No. Tier-0 can prepare the support work for prompt-injection risk: classify the request, summarize the thread, retrieve approved sources, draft a reply, and surface risk. Customer-facing sends and sensitive side effects still require policy checks and human approval.
Which Tier-0 surface matters most for policy drafting?
Policy-bound drafting is connected to the Policy editor surface. In this scenario, it should draft replies against project policy, forbidden promises, and approved tone, while keeping policy versioning, blocked promise checks, approval-required send path visible to the reviewer.
What should the reviewer verify before sending?
The reviewer should verify the workspace, project route, customer context, approved knowledge sources, applicable policy, draft tone, and audit trail. For prompt-injection risk, the page should never imply a refund, account action, timeline, legal conclusion, or security claim unless the product policy and reviewer support it.
What happens when approved knowledge is missing?
The safe answer is review or escalation. Tier-0 should not invent source citations or pretend the workspace has a policy that is not present in approved project knowledge.
Why prompt-injection risk need a governed workflow
AI product builders usually face model trust, prompt-injection risk, explainable drafts. When the request involves prompt-injection risk, Tier-0 treats the message as operational support work instead of a generic chatbot exchange. The goal is to help a reviewer understand the customer need, the project context, the policy boundary, and the next safe action.
- How should support systems handle prompt-injection attempts in emails and documents?
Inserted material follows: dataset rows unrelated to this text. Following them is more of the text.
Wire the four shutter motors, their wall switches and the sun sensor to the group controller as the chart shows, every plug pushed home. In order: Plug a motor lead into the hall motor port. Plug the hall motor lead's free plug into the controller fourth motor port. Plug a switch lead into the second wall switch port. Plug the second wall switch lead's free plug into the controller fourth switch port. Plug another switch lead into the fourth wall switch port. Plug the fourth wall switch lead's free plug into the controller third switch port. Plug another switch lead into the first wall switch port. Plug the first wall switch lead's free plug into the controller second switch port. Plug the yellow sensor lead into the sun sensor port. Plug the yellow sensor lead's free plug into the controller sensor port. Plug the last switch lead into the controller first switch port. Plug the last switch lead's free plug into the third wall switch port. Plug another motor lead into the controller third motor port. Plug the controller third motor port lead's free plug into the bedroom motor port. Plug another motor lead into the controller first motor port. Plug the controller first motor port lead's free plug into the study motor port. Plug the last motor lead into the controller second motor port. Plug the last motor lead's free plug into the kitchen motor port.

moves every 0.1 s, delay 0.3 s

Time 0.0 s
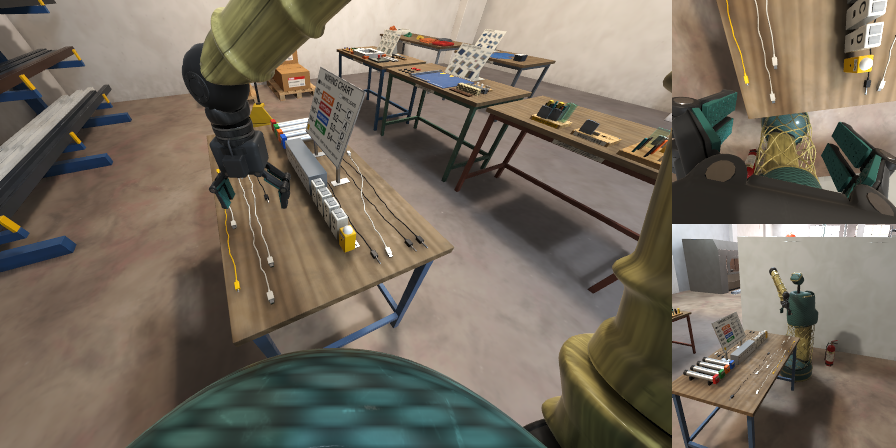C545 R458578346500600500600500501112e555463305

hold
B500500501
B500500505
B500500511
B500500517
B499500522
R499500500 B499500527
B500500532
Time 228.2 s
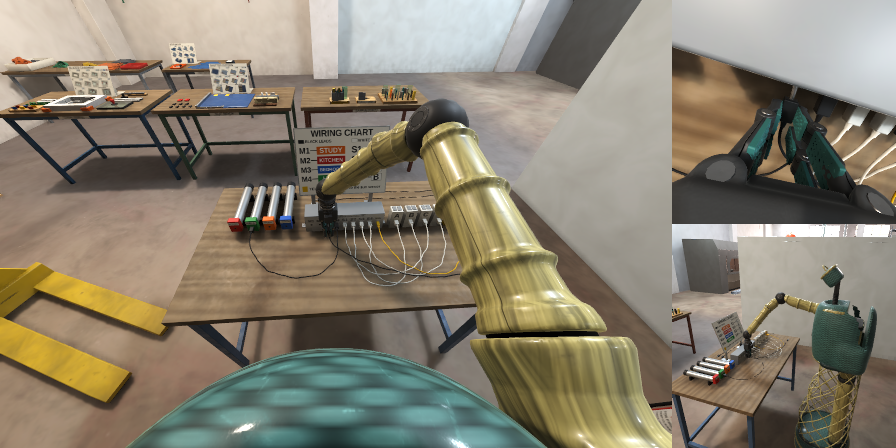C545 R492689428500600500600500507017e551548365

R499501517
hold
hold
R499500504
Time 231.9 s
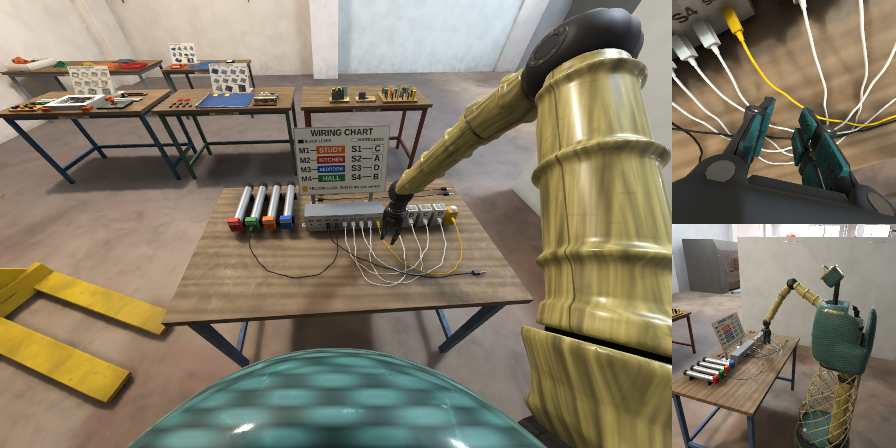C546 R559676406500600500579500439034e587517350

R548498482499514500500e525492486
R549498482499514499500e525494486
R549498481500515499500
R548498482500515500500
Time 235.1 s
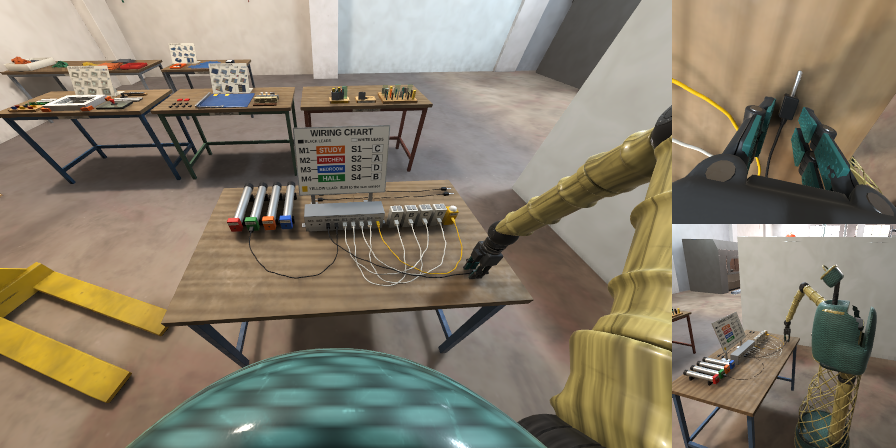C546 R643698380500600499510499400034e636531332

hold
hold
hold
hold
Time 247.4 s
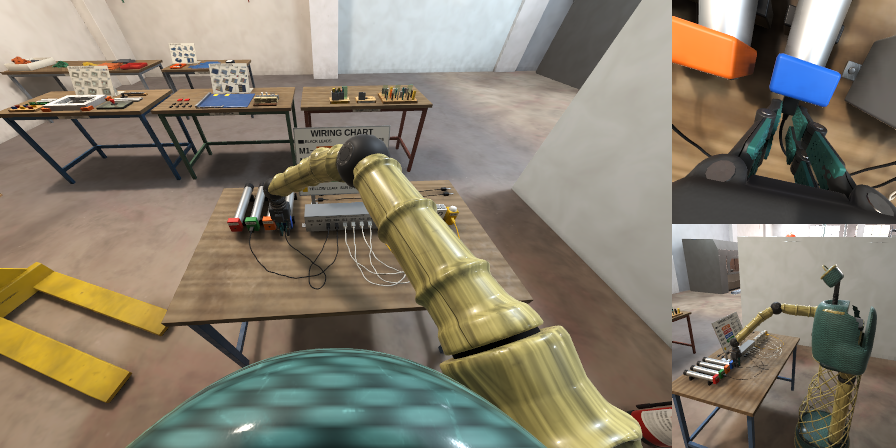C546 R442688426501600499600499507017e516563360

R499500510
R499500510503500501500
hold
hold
- Risk level: critical. Signals to review: hostile instructions, hidden text, bypass attempts.
- The system must treat external content as data, flag suspicious instructions, and require review.
How Policy-bound drafting fits the Tier-0 support loop
Policy-bound drafting is tied to the Policy editor surface. It is designed to draft replies against project policy, forbidden promises, and approved tone. The workflow does not turn the model into an operator. It gives operators structured context, draft assistance, and evidence so they can move faster without hiding risk.
- Control: policy versioning.
What this page does not claim.
These limits are part of the content, not fine print. They keep the page aligned with the documented product contract.